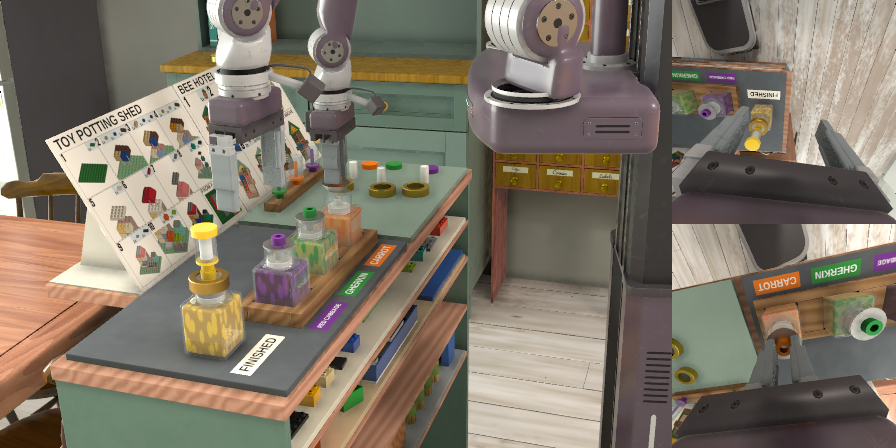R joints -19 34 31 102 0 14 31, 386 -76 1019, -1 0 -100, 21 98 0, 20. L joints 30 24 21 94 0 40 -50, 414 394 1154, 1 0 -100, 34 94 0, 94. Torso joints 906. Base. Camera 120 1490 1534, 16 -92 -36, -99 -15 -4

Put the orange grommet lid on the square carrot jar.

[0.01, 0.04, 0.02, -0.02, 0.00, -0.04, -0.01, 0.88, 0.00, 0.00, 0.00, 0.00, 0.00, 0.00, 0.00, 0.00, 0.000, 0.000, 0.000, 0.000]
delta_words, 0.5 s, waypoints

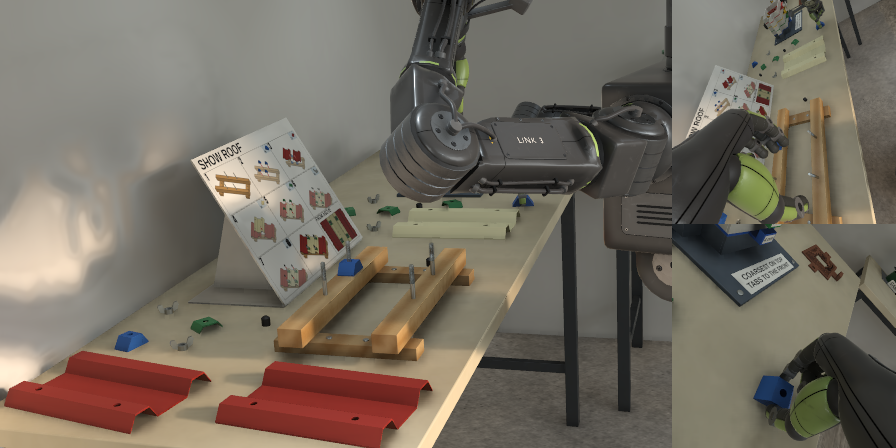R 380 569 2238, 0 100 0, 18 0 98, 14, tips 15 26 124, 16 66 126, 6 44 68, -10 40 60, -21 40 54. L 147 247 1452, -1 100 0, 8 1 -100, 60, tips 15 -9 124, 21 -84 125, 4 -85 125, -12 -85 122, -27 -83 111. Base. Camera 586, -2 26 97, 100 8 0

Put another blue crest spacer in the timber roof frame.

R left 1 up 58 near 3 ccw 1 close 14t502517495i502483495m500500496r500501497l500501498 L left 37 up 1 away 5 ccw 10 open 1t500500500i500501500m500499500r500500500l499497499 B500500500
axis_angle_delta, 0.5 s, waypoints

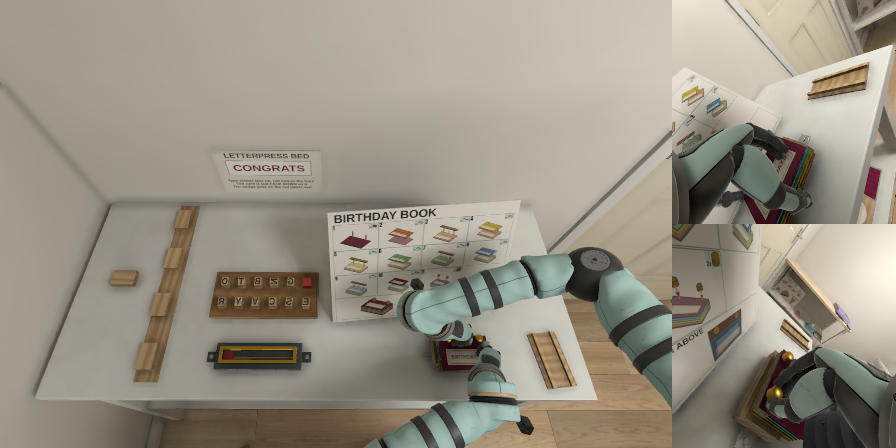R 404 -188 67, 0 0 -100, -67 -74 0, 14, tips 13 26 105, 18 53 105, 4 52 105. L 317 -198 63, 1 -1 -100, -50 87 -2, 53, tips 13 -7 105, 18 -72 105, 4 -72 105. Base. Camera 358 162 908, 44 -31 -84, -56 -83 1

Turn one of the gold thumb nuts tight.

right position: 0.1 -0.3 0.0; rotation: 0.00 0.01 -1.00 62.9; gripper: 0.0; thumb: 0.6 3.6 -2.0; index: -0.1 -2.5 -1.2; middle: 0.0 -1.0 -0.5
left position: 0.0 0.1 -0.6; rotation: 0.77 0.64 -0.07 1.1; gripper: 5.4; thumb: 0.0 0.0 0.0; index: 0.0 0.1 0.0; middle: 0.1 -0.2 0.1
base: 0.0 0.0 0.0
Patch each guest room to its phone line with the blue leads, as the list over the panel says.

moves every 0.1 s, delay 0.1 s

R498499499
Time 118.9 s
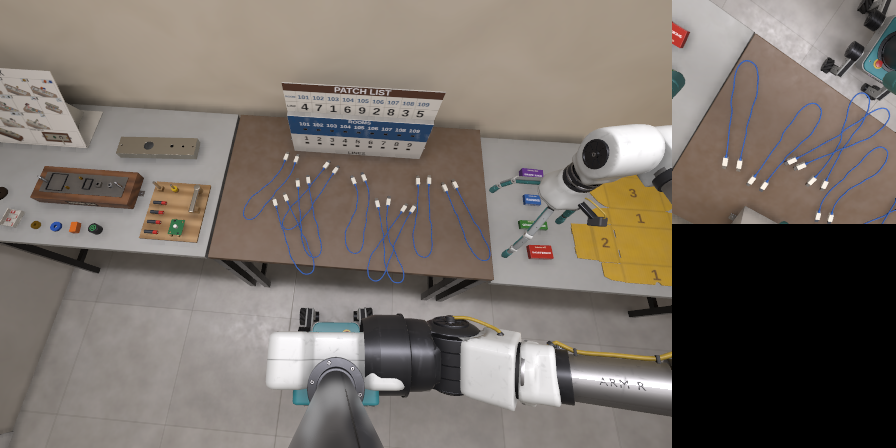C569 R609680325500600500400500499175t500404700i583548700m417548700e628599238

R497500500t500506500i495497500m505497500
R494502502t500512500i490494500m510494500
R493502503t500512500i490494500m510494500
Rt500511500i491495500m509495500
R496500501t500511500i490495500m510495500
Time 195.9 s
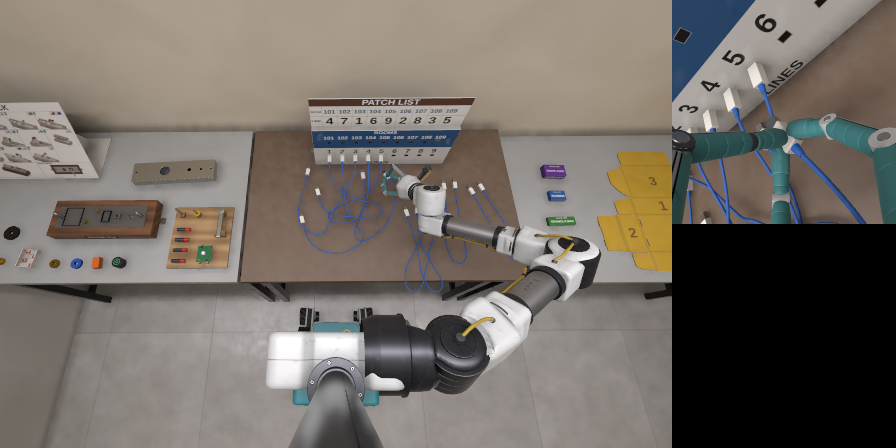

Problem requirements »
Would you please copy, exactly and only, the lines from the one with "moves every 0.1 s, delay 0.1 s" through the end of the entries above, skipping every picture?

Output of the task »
moves every 0.1 s, delay 0.1 s

R498499499
Time 118.9 s
C569 R609680325500600500400500499175t500404700i583548700m417548700e628599238

R497500500t500506500i495497500m505497500
R494502502t500512500i490494500m510494500
R493502503t500512500i490494500m510494500
Rt500511500i491495500m509495500
R496500501t500511500i490495500m510495500
Time 195.9 s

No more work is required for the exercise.